Yang C-Y, Chen Y-F, Lee C-W, Huang A, Shen Y, Wei C, Liu H-M
Department of Medical Imaging, National Taiwan University Hospital and National Taiwan University College of Medicine, Taipei, Taiwan.
AJNR Am J Neuroradiol. 2008 Aug;29(7):1288-95. doi: 10.3174/ajnr.A1073. Epub 2008 Apr 10.
Conventional CT angiography (CTA) is acquired during only a short interval in the arterial phase, which limits its ability to evaluate the cerebral circulation. Our aim was to compare the image quality and radiation dose of conventional single-phase CTA (SP-CTA) with a multiphase CTA (MP-CTA) algorithm reconstructed from a perfusion CT (PCT) dataset.

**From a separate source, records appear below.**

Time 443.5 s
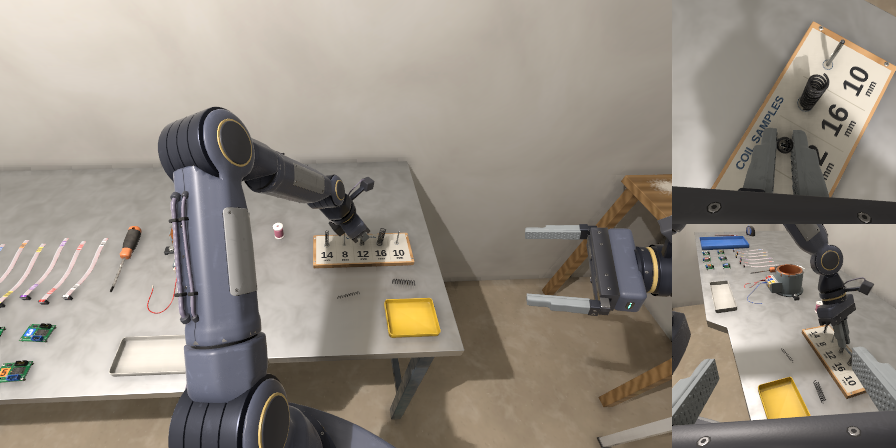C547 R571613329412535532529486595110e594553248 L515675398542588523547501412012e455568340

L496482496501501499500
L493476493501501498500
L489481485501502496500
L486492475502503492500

Fifty consecutive patients undergoing head CTA and PCT in 1 examination were enrolled. The PCT dataset was obtained with 40.0-mm-detector coverage, 5.0-mm axial thickness, 80 kilovolt peak (kVp), 180 mA, and 30 mL of contrast medium. MP-CTA was reconstructed from the same PCT dataset with an axial thickness of 0.625 mm by using a new axial reconstruction algorithm. A conventional SP-CTA dataset was obtained with 0.625-mm axial thickness, 120 kVp, 350 mA, and 60 mL of contrast medium. We compared image quality, vascular enhancement, and radiation dose.
SP-CTA and MP-CTA of 50 patients (male/female ratio, 31/19; mean age, 59.25 years) were analyzed. MP-CTA was significantly better than SP-CTA in vascular enhancement (P = .002), in the absence of venous contamination (P = .006), and was significantly higher in image noise (P < .001). MP-CTA used less contrast medium than SP-CTA and could demonstrate hemodynamic information. The effective dose of MP-CTA was 5.73 mSv, which was equal to that in conventional PCT, and it was 3.57 mSv in SP-CTA.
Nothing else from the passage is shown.